Change8

v5.6.0

📦 sentence-transformersView on GitHub →
2 features🐛 10 fixes1 deprecations🔧 11 symbols

Summary

This minor release focuses on correctness and robustness, fixing silent scoring bugs related to chat-template truncation and improving stability for hard-negative mining and GIST losses.
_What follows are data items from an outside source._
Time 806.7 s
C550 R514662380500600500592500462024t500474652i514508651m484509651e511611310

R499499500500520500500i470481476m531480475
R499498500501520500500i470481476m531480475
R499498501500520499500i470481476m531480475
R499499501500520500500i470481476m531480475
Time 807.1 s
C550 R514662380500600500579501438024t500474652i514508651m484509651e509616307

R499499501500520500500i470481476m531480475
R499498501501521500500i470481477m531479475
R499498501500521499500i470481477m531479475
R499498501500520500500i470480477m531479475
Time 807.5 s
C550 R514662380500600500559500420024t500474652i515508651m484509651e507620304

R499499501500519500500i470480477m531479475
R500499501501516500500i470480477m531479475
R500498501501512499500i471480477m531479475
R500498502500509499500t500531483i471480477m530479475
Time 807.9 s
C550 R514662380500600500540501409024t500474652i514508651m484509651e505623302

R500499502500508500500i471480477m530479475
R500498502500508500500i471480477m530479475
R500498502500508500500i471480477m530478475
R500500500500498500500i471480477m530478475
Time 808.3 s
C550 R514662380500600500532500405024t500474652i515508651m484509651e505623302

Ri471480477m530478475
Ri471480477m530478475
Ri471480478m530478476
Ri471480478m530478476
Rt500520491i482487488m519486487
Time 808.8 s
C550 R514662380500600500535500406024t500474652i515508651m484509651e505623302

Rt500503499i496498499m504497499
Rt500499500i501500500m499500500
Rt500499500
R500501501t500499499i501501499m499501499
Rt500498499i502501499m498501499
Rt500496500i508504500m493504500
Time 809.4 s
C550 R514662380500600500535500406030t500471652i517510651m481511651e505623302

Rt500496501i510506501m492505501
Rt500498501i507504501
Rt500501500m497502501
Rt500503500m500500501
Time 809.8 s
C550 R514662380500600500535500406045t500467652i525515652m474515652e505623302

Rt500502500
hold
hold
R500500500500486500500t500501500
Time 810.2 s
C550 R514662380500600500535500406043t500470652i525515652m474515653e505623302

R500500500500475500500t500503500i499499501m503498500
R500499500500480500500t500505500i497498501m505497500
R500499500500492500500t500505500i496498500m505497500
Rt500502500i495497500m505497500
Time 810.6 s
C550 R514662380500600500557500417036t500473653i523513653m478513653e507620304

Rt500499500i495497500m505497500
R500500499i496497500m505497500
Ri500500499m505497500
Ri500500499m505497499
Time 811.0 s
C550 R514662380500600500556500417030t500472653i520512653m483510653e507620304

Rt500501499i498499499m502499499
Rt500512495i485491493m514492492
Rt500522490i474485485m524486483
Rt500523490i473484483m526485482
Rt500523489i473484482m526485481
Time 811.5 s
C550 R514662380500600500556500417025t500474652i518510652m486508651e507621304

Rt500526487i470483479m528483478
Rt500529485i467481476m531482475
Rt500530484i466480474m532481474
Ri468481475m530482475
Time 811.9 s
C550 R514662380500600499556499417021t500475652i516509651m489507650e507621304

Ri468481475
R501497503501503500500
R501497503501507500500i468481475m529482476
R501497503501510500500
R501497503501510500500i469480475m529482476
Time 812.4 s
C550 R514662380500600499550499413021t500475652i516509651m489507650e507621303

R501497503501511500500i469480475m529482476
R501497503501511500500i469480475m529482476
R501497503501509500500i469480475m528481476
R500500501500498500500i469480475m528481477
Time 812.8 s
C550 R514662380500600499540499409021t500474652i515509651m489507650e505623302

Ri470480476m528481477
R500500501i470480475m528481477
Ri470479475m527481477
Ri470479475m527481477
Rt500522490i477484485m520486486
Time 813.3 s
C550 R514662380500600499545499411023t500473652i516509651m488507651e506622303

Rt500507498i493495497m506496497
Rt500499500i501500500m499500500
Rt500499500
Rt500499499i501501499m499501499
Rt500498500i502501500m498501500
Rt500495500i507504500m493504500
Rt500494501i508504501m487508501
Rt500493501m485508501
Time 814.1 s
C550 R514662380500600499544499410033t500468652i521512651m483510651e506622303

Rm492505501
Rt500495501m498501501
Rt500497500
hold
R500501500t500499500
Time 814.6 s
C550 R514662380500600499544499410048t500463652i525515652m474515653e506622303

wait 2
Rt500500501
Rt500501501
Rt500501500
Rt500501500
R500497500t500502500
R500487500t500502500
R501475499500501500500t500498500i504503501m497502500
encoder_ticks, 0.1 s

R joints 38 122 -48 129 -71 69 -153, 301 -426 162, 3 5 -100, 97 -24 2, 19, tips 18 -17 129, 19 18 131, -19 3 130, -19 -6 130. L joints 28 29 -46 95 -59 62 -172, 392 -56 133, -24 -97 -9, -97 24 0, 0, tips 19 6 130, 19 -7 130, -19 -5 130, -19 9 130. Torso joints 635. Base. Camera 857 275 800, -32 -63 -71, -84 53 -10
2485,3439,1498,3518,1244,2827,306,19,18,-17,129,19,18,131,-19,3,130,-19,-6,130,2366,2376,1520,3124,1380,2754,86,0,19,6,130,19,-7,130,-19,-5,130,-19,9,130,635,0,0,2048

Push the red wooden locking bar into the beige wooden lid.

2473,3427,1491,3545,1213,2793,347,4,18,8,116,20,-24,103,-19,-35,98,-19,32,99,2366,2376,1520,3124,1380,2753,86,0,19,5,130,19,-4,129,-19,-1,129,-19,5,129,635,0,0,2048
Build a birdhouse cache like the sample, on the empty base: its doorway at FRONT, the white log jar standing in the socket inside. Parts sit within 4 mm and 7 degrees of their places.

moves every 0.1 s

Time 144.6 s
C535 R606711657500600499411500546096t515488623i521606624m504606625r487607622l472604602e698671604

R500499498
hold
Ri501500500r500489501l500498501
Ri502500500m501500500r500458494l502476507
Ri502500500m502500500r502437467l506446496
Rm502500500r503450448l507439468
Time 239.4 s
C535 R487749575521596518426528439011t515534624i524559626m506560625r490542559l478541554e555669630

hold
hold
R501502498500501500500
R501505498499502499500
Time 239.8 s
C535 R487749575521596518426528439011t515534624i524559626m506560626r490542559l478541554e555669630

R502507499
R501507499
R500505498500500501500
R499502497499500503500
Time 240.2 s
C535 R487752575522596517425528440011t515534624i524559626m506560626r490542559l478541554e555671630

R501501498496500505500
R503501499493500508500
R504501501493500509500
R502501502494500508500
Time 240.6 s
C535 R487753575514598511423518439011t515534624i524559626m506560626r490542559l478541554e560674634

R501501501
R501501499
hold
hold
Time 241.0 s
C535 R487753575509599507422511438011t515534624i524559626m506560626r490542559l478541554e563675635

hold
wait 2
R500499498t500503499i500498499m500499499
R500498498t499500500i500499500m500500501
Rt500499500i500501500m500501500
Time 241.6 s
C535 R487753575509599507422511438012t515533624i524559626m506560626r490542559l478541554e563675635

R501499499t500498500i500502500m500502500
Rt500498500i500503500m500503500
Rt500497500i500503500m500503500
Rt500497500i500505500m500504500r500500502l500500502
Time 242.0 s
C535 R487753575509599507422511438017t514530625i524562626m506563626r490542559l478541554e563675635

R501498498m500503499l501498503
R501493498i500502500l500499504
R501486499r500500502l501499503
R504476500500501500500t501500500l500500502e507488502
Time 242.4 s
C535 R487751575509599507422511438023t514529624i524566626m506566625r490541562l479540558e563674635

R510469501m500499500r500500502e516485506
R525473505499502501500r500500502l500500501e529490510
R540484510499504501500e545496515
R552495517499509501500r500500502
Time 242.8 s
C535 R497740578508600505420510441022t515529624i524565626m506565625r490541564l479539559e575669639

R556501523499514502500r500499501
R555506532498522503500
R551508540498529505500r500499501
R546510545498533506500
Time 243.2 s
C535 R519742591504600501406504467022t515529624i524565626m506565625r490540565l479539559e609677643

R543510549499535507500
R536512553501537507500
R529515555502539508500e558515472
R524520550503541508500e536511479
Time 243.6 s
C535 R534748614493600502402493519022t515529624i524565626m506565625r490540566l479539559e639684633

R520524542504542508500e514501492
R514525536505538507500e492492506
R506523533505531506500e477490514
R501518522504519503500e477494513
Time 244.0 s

It also introduces MPS support and restores TSDAE functionality on recent `transformers` versions.

Migration Steps

  1. If you rely on loading local custom code via directory paths, ensure you add `trust_remote_code=True` to your loading call to avoid warnings and future errors.
  2. If you were manually opting out of chat-template suffix restoration by passing `processing_kwargs={\"chat_template\": {\"restore_suffix\": False}}`, note that this setting is now required to opt out of the fix.
  3. If using GIST losses with distributed training and margins, verify loss stability, though the fix should resolve previous `+inf` loss issues.

✨ New Features

  • Added Apple Silicon (MPS) support for cached losses (`CachedMultipleNegativesRankingLoss` and `CachedGISTEmbedLoss`).
  • Restored weight tying functionality for TSDAE (`DenoisingAutoEncoderLoss`) when using `transformers` v5+ by implementing a custom tying routine.

🐛 Bug Fixes

  • Fixed a silent scoring bug in causal-LM rerankers and last-token-pooling embedders when input truncation dropped the chat template's trailing suffix; the suffix is now restored after truncation.
  • Corrected the sign-independent relative margin calculation in `mine_hard_negatives` and `GISTEmbedLoss` when positive pair similarities are negative.
  • Fixed distributed positive masking in GIST losses when `gather_across_devices=True` and `margin > 0`, preventing `+inf` loss on GPUs beyond the first rank.
  • Implemented memory-bounded hard-negative mining when `use_faiss=False` by batching over the query axis, preventing OOM errors on large corpora.
  • Fixed learning-to-rank loss logits being cast to float32, preventing dtype mismatches when models use bf16/fp16.
  • Prevented overriding explicit `device_map` placement during model loading when the `device` argument is also provided; a warning is issued if both are present.
  • Fixed an issue where single-key multimodal input dictionaries (e.g., `{"image": img}`) were incorrectly rejected by single-modality models; they are now treated as bare modality inputs.
  • Improved error messages for unsupported multimodal inputs, providing clearer guidance on how to proceed (e.g., encoding modalities separately).
  • Guarded distributed APIs in `get_device_name` to prevent crashes on PyTorch builds where `torch.distributed` is present but unavailable (e.g., some ROCm/CPU-only builds).
  • Fixed OpenVINO static quantization export when using optimum-intel 2.0 / OpenVINO 2026 due to stricter Hub validation of calibration dataset IDs.

Affected Symbols

⚡ Deprecations

  • Loading local custom code (e.g., via a local directory path) without explicitly setting `trust_remote_code=True` now issues a `FutureWarning`. From v6.0, this will require `trust_remote_code=True` to load custom code, aligning behavior with Hugging Face Transformers.